AI-generated audio samples for producers. Created by Ricky Ma.
DCGAN (Radford et al., 2016) was created for learning to generate images. Donahue et al (2018) took this idea and applied it to audio to create WaveGAN. It is able to synthesize 1-4 second clips of birds, speech, piano, and drum sounds. I wondered if the same algorithm can be used for music, where a potential application includes the generation of creative audio samples for human producers to use. Initially trained on single artists/genres, ProducerGAN was able to generate audio of similar qualities. This can be extrapolated to include samples from multiple artists and/or genres to create music previously unheard of. Although its current output is limited, with sufficient time and computing power, this could be extended to produce full songs learned on many various artists and musical genres.
Songs were pulled randomly from YouTube, converted to .wav files, and segmented into 4-second clips. Each audio clip is then decoded and represented as a vector x, normalized, and transformed into uniform vectors Z. Vectors Z are used to create the generator G using the WaveGAN algorithm. Real discriminators D(x) are created from X and fake discriminators D(G(z)) from G(z).
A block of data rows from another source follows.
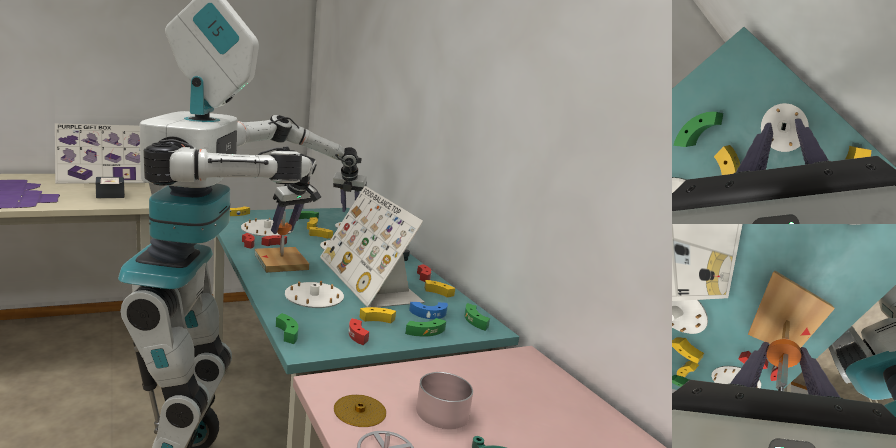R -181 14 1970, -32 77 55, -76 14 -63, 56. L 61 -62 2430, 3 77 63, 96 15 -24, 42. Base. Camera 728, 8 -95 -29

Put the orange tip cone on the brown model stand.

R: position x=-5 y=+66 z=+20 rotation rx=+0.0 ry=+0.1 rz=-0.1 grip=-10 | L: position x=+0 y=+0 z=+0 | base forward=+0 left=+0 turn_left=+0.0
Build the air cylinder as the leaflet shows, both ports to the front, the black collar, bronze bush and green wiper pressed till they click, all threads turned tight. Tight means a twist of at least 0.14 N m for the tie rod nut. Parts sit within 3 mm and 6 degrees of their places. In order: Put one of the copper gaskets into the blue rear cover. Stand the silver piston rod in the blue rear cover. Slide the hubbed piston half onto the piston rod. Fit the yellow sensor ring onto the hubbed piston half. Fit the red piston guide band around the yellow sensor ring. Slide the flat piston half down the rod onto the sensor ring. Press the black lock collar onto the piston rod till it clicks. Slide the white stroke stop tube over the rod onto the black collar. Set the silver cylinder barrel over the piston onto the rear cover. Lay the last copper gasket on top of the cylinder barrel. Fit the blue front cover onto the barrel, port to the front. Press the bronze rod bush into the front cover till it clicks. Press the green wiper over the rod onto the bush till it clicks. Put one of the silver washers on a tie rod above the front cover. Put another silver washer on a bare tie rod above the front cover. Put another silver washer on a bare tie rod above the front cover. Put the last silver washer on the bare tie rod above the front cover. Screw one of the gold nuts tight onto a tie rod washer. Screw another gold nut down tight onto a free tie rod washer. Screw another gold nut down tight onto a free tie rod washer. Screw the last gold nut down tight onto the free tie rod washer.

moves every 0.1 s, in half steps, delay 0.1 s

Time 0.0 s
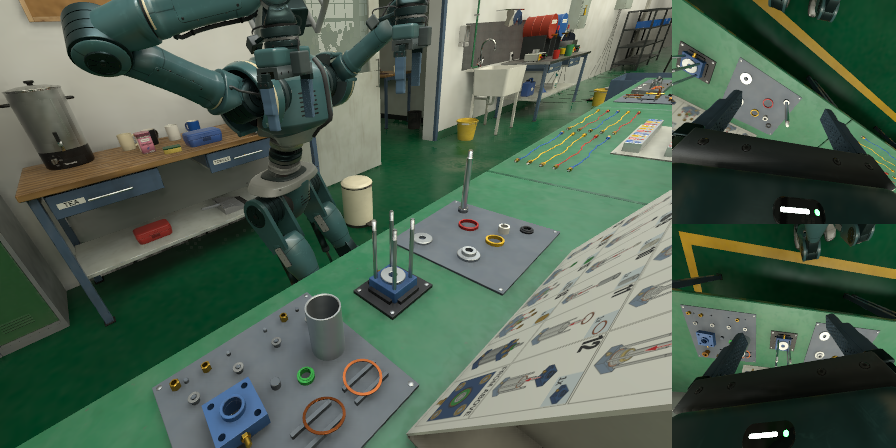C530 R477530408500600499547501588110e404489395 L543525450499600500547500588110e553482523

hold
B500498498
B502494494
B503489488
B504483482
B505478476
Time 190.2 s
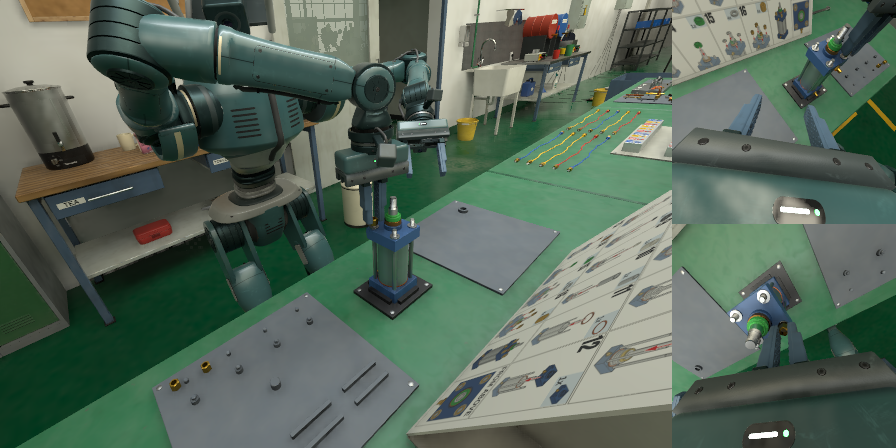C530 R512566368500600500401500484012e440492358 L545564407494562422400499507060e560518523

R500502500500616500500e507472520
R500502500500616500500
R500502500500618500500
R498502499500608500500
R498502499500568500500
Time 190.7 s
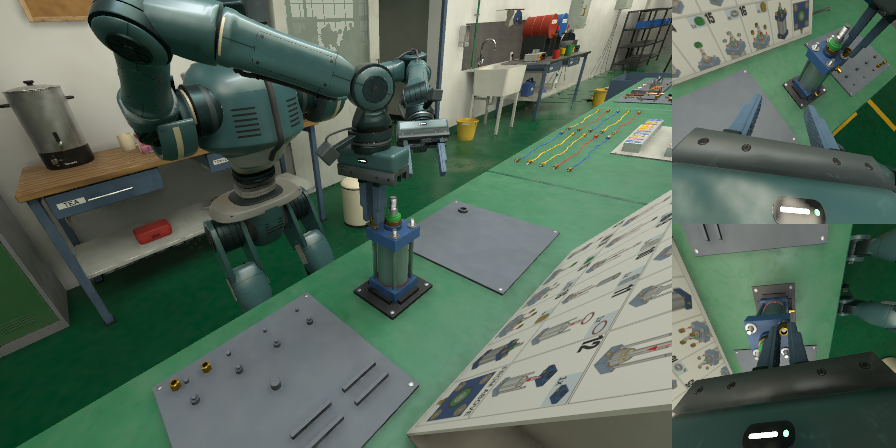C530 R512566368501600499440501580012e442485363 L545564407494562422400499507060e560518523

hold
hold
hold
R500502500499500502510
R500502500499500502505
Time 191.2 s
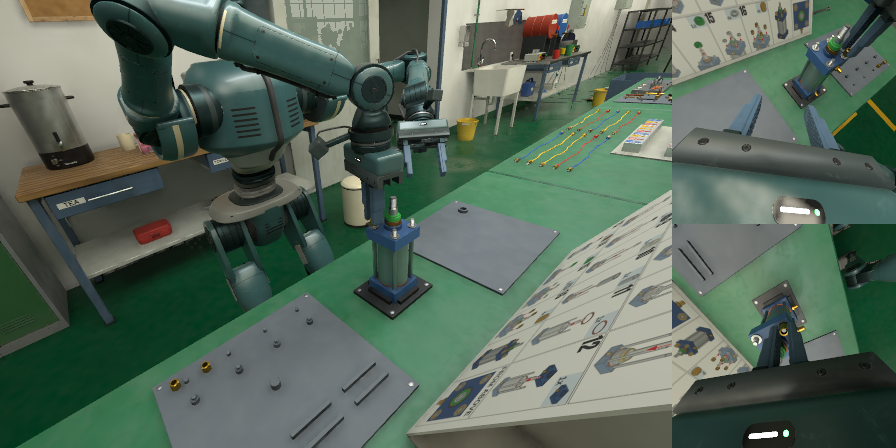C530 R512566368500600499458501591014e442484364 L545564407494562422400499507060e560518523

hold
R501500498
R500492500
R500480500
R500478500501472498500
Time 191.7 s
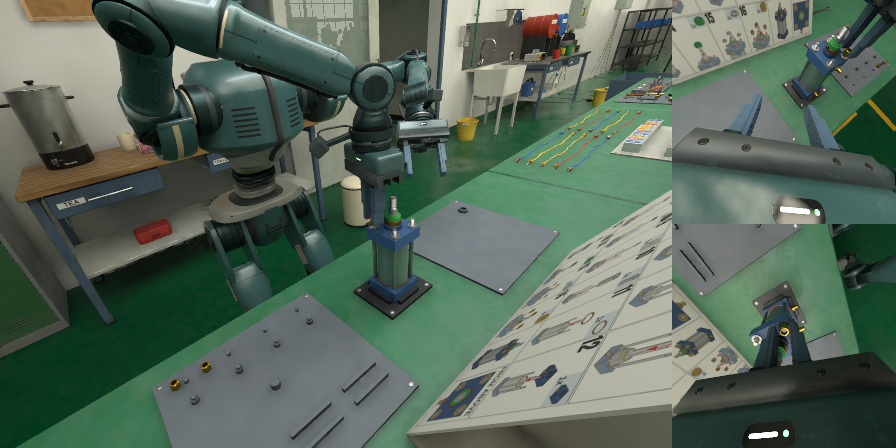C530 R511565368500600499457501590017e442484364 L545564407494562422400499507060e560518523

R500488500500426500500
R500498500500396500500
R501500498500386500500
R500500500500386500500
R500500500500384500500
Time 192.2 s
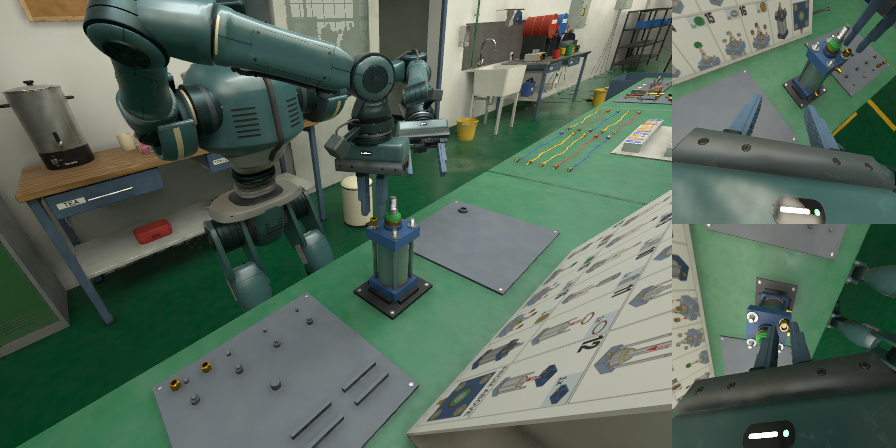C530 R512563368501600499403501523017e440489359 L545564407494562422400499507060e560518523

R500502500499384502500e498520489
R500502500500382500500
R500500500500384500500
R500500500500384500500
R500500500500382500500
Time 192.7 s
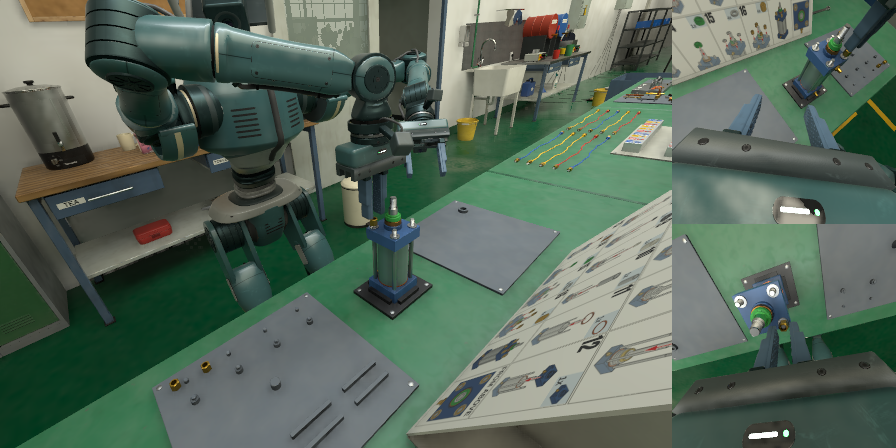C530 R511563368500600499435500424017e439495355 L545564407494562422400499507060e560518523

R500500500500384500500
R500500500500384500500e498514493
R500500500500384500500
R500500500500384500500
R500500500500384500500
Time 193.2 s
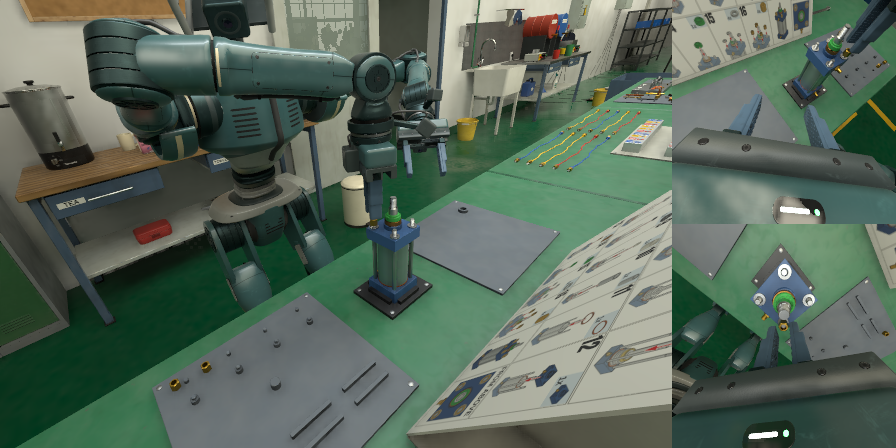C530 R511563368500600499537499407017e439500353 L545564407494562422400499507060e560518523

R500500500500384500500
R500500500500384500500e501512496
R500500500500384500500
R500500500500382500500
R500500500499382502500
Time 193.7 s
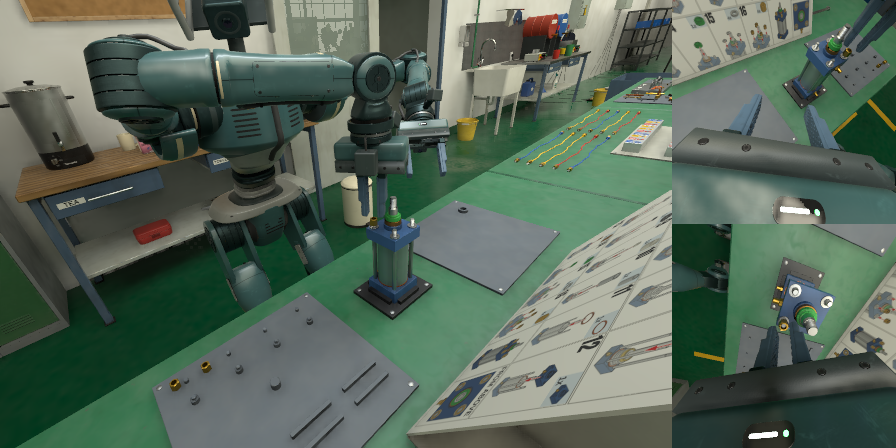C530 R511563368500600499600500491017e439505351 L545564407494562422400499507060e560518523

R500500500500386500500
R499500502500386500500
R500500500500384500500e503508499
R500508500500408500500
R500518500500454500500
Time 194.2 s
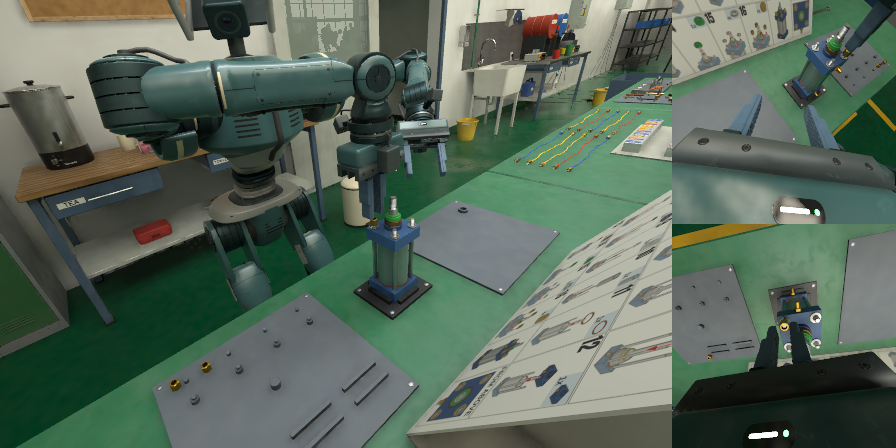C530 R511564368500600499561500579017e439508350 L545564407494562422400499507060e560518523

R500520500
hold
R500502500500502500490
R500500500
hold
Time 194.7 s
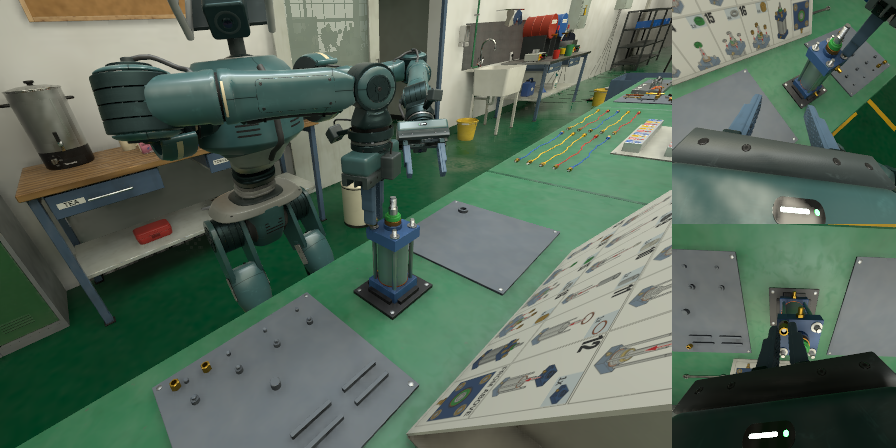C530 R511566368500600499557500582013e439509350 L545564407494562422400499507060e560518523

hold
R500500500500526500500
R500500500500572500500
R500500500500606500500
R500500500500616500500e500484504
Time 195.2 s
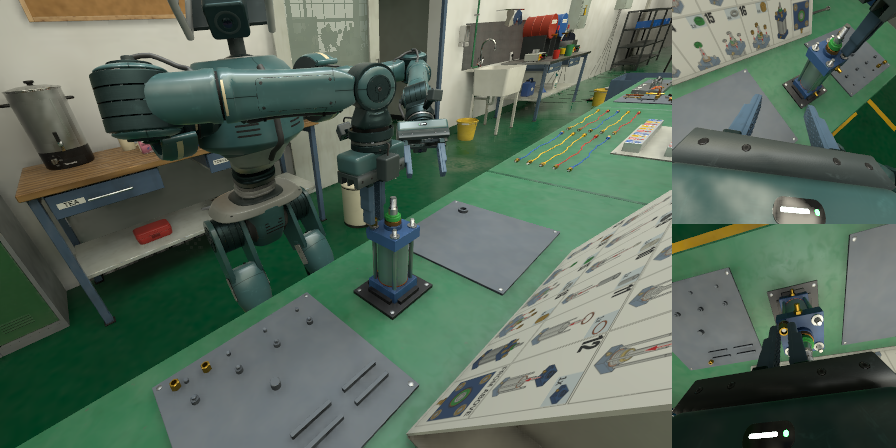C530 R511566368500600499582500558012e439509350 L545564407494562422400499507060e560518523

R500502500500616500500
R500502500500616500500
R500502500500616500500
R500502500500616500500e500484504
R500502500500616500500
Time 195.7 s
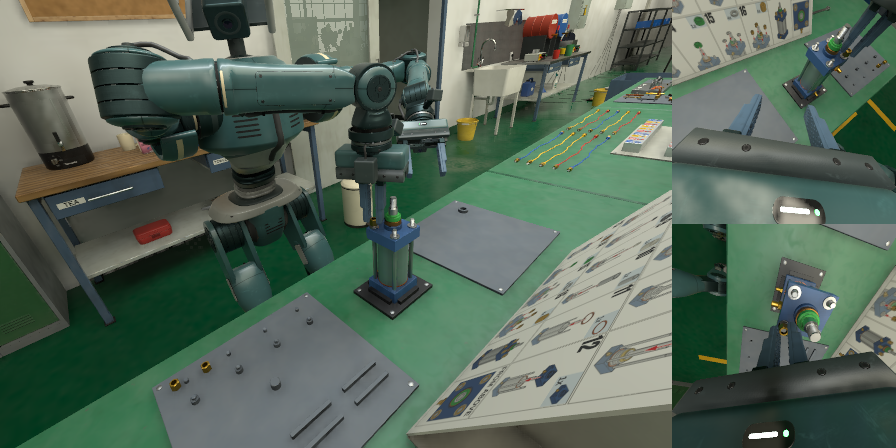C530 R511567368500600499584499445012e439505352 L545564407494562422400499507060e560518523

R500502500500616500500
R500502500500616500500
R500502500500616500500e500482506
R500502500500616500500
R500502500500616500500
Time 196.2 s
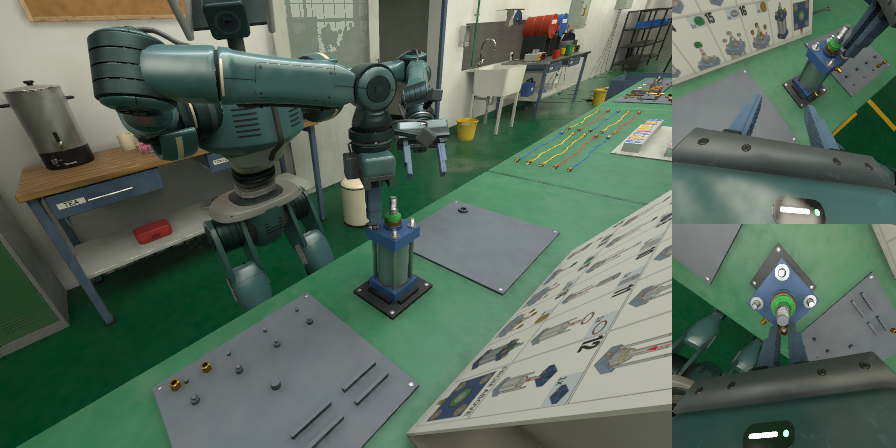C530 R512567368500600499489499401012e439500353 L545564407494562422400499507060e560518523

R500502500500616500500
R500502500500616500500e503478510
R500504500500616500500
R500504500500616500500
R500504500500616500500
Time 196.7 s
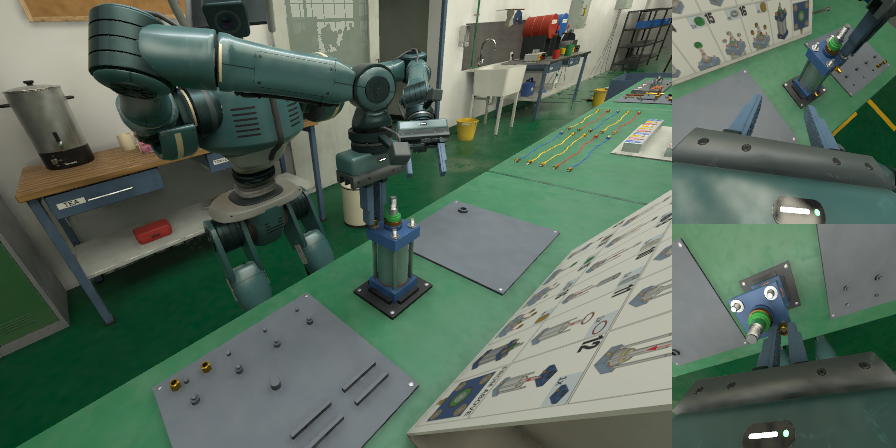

Discriminator D and generator G are optimized with the Adam Optimizer provided by Tensorflow. For each iteration: D is optimized five times, then G is optimized once. Weights for the generator are saved locally as the GAN trains. Training does not end automatically: the number of iterations is controlled by the user.
Random vectors Z are created and fed into a trained generator G. Vector G(z) is converted back into a waveform for playback.